Trener Robotics, a private AI and robotics software company building a “physical AI” platform for industrial robots.

It focuses on turning existing factory robots into adaptable, self-learning teammates instead of rigidly programmed machines. The company operates at the intersection of industrial automation, robotics, and foundation-model-style AI.

The round was co-led by Engine Ventures and IAG Capital Partners, with participation from Cadence Design Systems and Geodesic Capital through Nikon’s NFocus Fund.

Additional investors include Shanda Ventures, Emergent Ventures, Fitz Gate Ventures, Techable VC, Radius Capital Ventures, and Raisewell Ventures. Total funding now exceeds €31 mn.

Chief executive and co-founder Asad Tirmizi said industrial robotics has long been constrained by rigid programming and single-purpose automation. The company’s objective is to replace procedural coding with a scalable control system built around reusable, production-ready robot skills.

For decades, industrial robotics has been limited by dynamic complexity, confining millions of robotic arms to repetitive, single-purpose tasks in highly controlled environments

Dr Asad Tirmizi, co-founder and CEO of Trener Robotics

“We’re fundamentally changing this – transforming robots into intelligent, adaptable teammates by replacing procedural programming with a control system that supports a growing library of production-ready skills,” Dr Asad Tirmizi said.

Founded in 2024 by Tirmizi and chief technology officer Lars Tingelstad, Trener Robotics develops Acteris, a robot-agnostic AI skills platform that enables conversational programming and adaptive automation across industrial settings.

Tirmizi previously worked at Vicarious, later acquired by Google, and contributed to robotics initiatives at ByteDance.
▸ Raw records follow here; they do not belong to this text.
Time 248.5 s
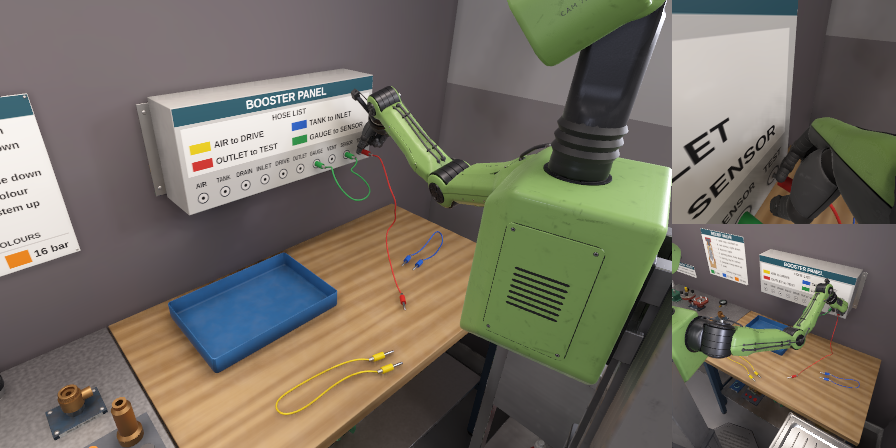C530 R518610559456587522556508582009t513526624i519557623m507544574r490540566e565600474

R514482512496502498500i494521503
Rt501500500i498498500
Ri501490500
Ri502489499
Tingelstad served as Associate Professor of Robotic Production at Norwegian University of Science and Technology.

Acteris allows operators to describe tasks in natural language, converting conversational input into executable automation workflows.

The platform integrates visual, haptic, language, and action data to enable robots to adapt in real time to variable parts and unstructured environments.

The system integrates with major robotics brands including ABB, Universal Robots, and FANUC. In 2025, the company collaborated with more than 15 integration and solutions partners across Europe and the United States.

The flexible automation market is growing at 14.3% CAGR, driven by labour shortages, high-mix production requirements, and cost pressures pushing manufacturers toward adaptive systems with faster return profiles.

  • Last Fall, Trener Robotics won the prestigious Machine Tool Innovation Award at the world’s largest Machining Tradeshow (EMO Hannover) in recognition of its groundbreaking approach to robotics. This award highlights the industry’s shift away from complex, code-heavy programming toward an AI-driven model like Trener Robotics platform, where robots can learn, adapt, and perform complex tasks with human-like intuition.
  • In late 2024, Trener Robotics was selected as the winner in the ABB AI Startup Challenge, which accelerates the robotics and AI industries by seeking innovation across the three key areas of natural language programming, skill learning, and autonomous decision-making. 

Trener Robotics positions Acteris as an intelligence layer for industrial automation, enabling manufacturers and system integrators to deploy adaptable AI skills across diverse production environments.

Investors said the company’s rapid scaling since its seed round demonstrates traction in a segment increasingly focused on adaptive control systems rather than fixed-function robotics.